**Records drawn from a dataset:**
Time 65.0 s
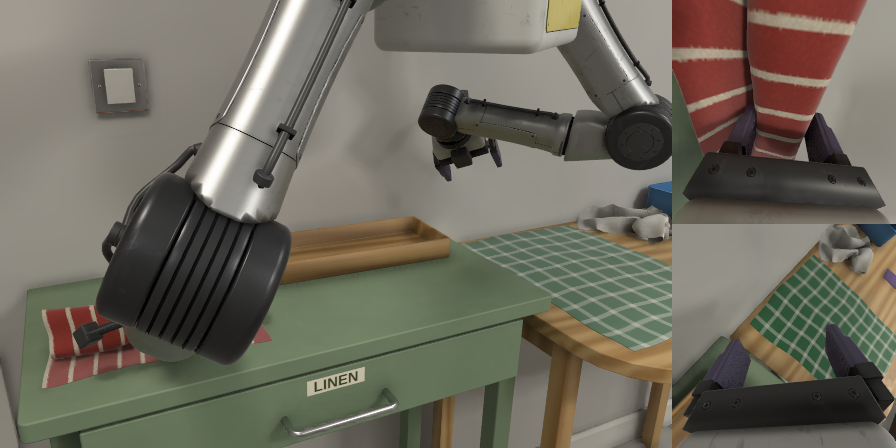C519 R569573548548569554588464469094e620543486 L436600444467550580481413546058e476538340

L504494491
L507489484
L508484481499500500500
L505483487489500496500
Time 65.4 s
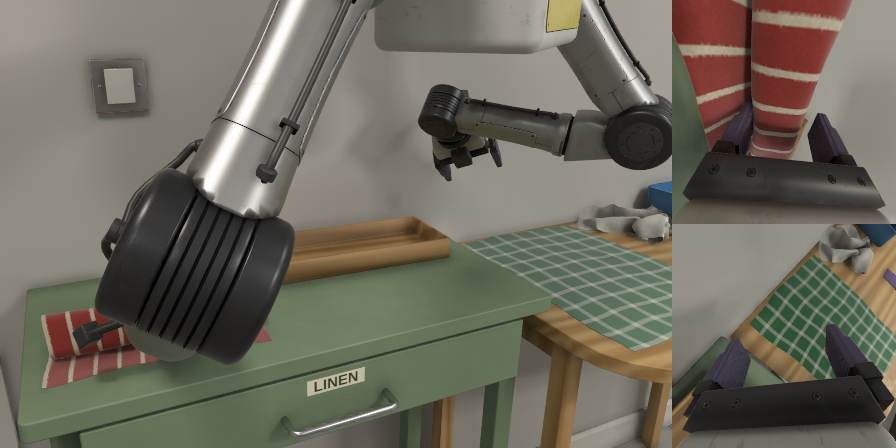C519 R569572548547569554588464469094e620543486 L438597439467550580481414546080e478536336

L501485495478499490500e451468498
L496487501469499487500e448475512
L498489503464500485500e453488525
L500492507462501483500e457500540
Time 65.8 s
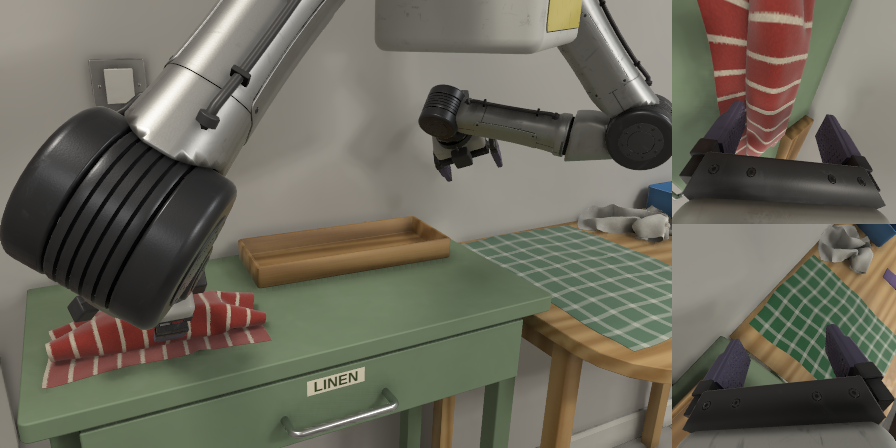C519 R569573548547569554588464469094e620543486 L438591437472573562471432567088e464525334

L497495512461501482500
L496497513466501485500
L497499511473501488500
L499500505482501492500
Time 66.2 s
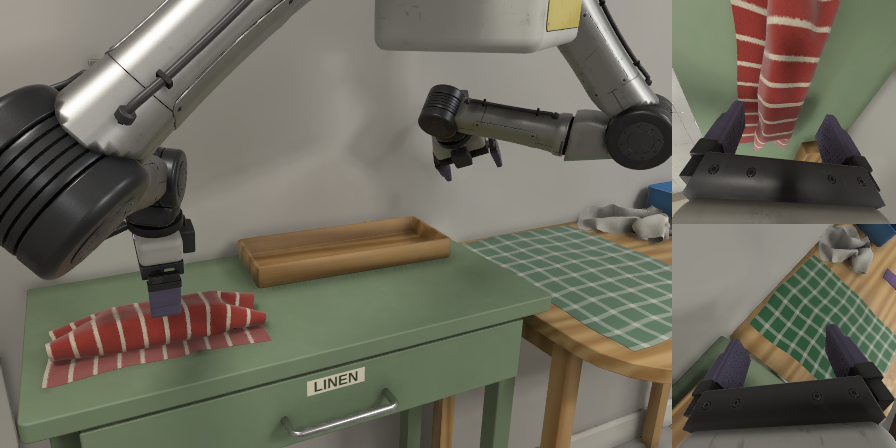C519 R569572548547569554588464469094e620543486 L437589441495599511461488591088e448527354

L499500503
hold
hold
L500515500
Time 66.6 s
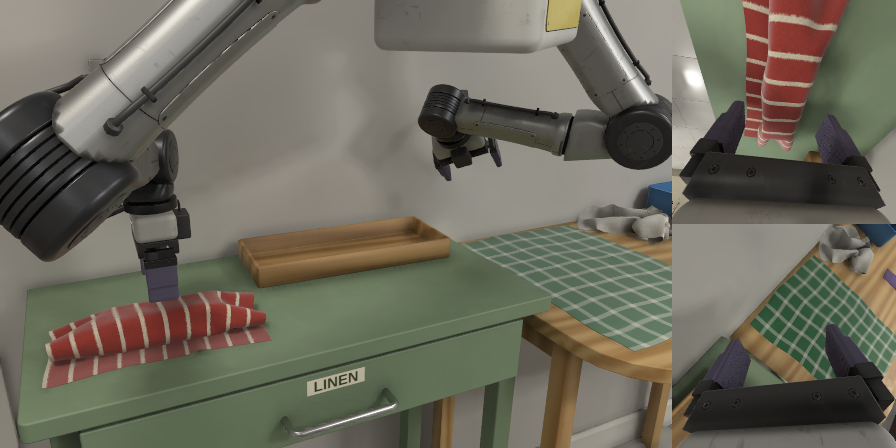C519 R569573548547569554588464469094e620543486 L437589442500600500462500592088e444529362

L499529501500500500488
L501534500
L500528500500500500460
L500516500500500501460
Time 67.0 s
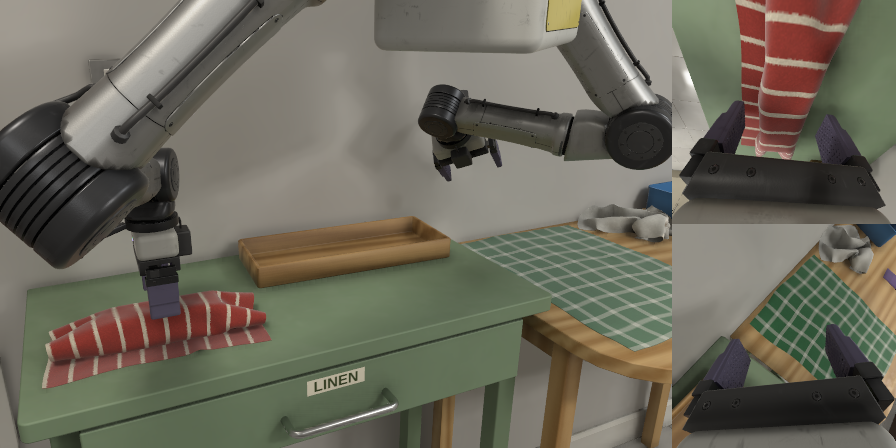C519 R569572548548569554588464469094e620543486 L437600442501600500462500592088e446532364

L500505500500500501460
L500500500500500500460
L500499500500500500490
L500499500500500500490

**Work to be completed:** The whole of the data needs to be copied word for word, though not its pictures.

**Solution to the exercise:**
Time 65.0 s
C519 R569573548548569554588464469094e620543486 L436600444467550580481413546058e476538340

L504494491
L507489484
L508484481499500500500
L505483487489500496500
Time 65.4 s
C519 R569572548547569554588464469094e620543486 L438597439467550580481414546080e478536336

L501485495478499490500e451468498
L496487501469499487500e448475512
L498489503464500485500e453488525
L500492507462501483500e457500540
Time 65.8 s
C519 R569573548547569554588464469094e620543486 L438591437472573562471432567088e464525334

L497495512461501482500
L496497513466501485500
L497499511473501488500
L499500505482501492500
Time 66.2 s
C519 R569572548547569554588464469094e620543486 L437589441495599511461488591088e448527354

L499500503
hold
hold
L500515500
Time 66.6 s
C519 R569573548547569554588464469094e620543486 L437589442500600500462500592088e444529362

L499529501500500500488
L501534500
L500528500500500500460
L500516500500500501460
Time 67.0 s
C519 R569572548548569554588464469094e620543486 L437600442501600500462500592088e446532364

L500505500500500501460
L500500500500500500460
L500499500500500500490
L500499500500500500490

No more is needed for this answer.